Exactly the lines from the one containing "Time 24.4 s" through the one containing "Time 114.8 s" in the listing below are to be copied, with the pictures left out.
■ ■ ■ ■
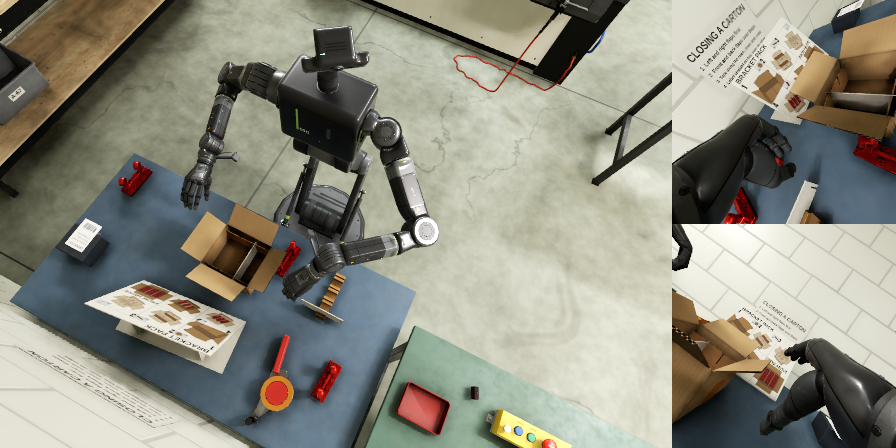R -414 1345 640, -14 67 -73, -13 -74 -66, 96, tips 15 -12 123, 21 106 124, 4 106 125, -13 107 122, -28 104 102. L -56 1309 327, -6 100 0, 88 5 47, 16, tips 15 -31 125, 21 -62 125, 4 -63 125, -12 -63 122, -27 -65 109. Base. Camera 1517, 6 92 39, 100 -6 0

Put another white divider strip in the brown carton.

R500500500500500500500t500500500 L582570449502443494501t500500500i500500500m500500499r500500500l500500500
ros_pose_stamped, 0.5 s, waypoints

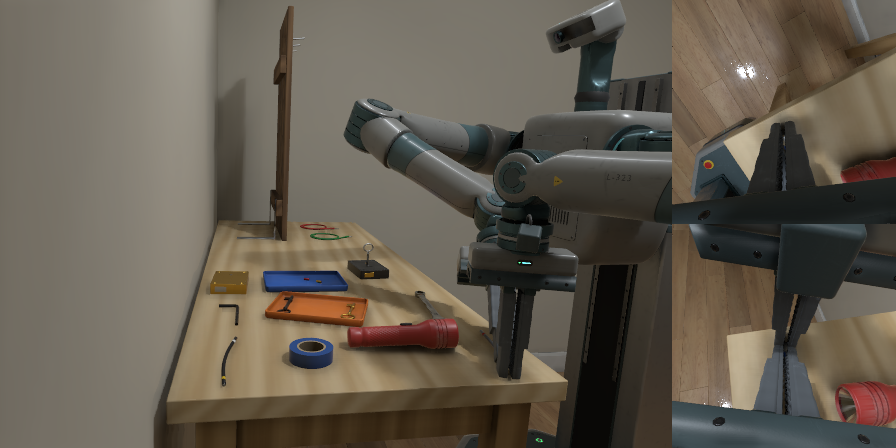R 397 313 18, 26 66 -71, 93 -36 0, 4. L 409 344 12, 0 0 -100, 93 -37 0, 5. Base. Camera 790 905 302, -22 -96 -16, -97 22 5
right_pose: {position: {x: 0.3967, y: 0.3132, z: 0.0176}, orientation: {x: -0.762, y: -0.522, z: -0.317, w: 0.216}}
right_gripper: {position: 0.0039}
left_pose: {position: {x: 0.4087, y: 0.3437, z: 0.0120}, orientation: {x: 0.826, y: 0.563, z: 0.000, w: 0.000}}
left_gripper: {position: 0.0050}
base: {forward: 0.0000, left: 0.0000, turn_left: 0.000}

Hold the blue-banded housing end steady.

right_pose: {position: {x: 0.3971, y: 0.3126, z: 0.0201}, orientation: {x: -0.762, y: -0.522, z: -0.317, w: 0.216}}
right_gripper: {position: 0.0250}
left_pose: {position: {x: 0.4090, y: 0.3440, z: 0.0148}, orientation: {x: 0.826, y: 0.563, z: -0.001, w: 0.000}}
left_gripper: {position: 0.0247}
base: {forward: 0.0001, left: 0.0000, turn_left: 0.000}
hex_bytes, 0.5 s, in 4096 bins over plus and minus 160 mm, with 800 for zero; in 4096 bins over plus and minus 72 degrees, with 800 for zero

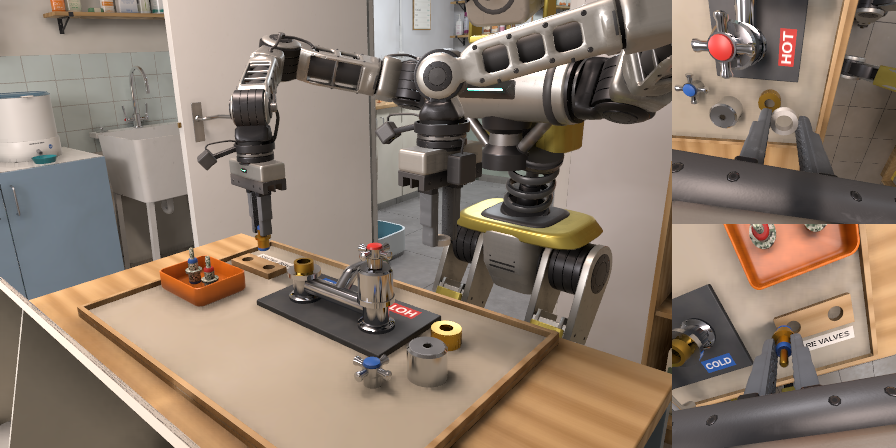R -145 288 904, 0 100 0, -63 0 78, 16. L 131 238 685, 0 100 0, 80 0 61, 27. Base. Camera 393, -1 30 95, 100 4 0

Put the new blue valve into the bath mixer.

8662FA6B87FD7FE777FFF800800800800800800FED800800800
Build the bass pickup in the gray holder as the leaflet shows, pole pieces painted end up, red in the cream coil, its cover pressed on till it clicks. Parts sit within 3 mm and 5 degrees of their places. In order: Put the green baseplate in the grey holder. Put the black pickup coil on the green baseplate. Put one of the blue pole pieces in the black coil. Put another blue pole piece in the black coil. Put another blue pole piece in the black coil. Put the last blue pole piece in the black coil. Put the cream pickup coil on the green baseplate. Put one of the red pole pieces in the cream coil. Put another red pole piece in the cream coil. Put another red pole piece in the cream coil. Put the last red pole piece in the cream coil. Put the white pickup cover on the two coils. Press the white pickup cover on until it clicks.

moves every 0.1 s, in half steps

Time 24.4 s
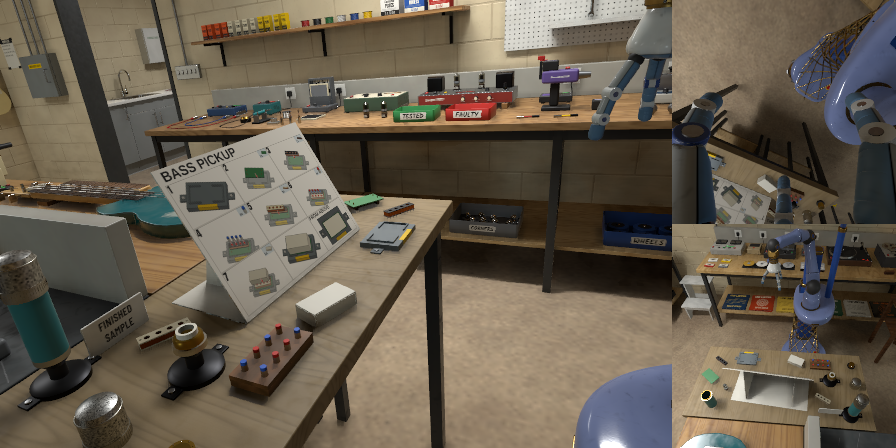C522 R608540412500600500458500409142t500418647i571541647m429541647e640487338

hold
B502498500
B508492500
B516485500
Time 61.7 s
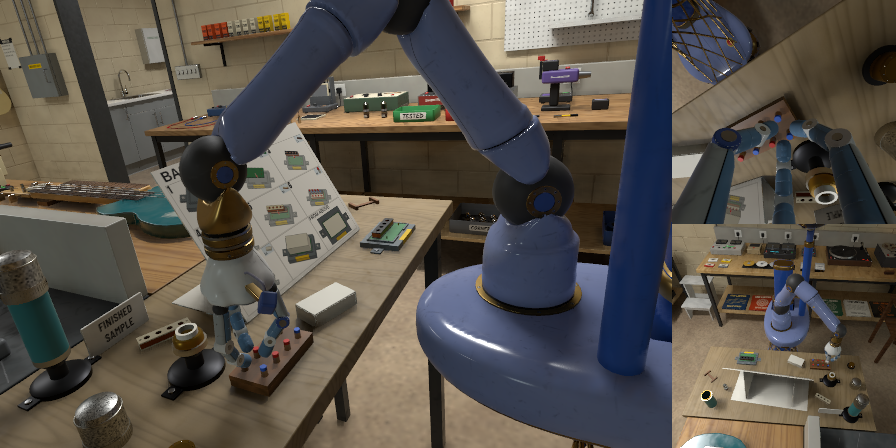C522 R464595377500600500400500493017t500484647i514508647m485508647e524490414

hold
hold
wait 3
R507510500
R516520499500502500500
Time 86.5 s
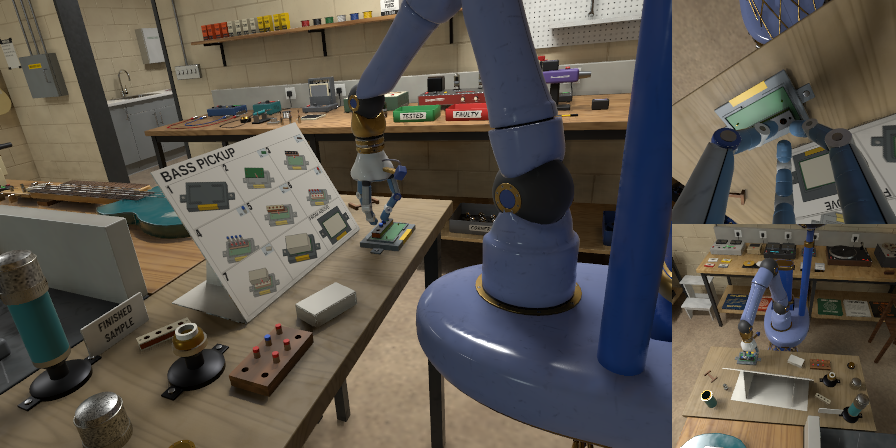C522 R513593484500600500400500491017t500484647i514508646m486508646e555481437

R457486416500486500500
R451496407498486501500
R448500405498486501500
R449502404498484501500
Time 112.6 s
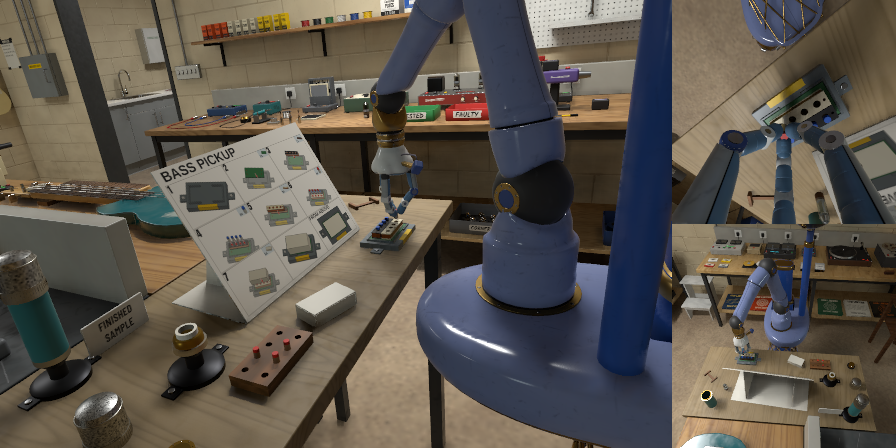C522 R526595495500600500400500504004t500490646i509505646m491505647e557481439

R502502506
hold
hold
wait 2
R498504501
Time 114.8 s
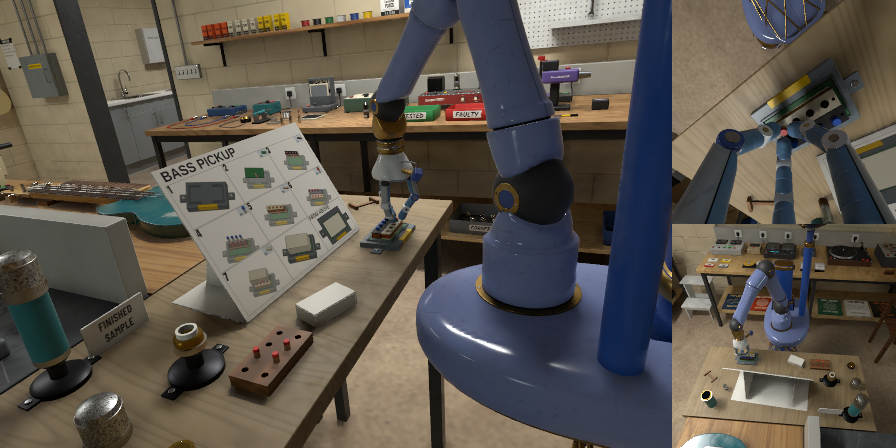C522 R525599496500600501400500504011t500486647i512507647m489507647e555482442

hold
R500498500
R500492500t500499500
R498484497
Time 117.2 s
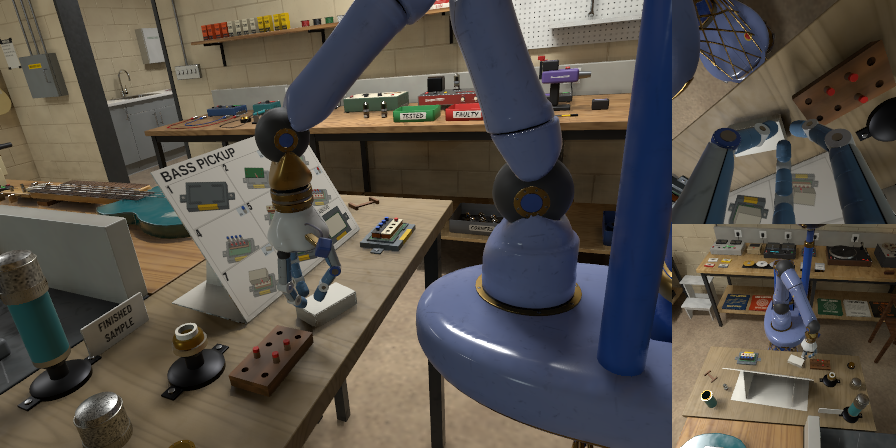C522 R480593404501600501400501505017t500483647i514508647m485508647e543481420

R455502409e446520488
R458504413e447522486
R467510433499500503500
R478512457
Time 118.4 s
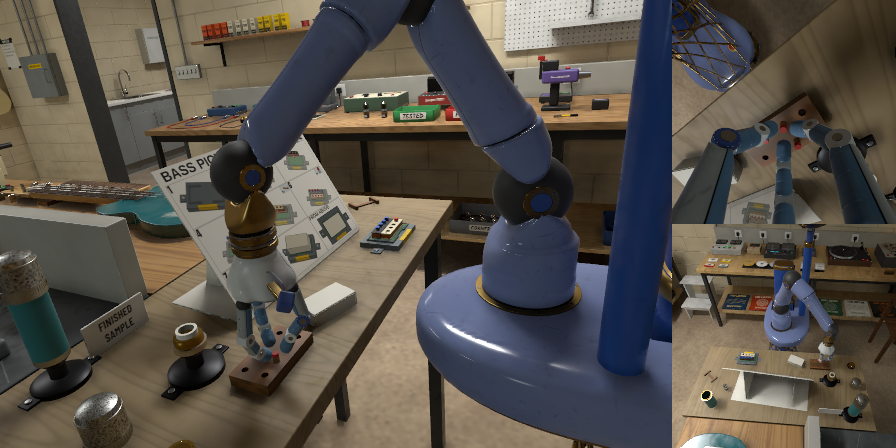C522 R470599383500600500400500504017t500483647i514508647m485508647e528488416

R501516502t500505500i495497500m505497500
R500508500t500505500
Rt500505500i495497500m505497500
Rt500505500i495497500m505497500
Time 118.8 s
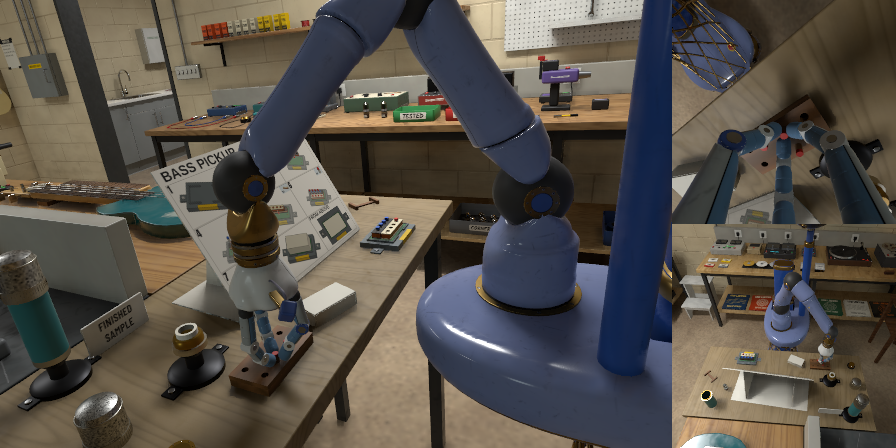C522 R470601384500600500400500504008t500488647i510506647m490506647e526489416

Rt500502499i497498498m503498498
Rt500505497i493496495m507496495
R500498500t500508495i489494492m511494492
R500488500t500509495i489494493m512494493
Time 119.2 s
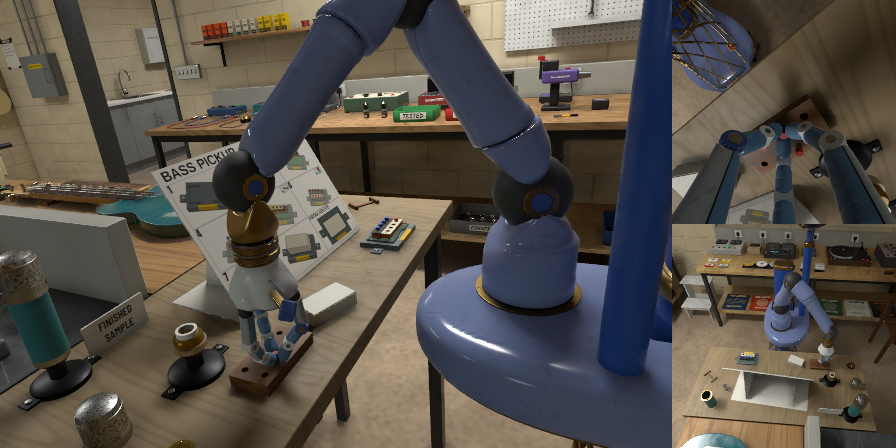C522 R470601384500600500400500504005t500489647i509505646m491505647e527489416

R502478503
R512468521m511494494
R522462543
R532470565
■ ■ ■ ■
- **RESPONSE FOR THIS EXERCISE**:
Time 24.4 s
C522 R608540412500600500458500409142t500418647i571541647m429541647e640487338

hold
B502498500
B508492500
B516485500
Time 61.7 s
C522 R464595377500600500400500493017t500484647i514508647m485508647e524490414

hold
hold
wait 3
R507510500
R516520499500502500500
Time 86.5 s
C522 R513593484500600500400500491017t500484647i514508646m486508646e555481437

R457486416500486500500
R451496407498486501500
R448500405498486501500
R449502404498484501500
Time 112.6 s
C522 R526595495500600500400500504004t500490646i509505646m491505647e557481439

R502502506
hold
hold
wait 2
R498504501
Time 114.8 s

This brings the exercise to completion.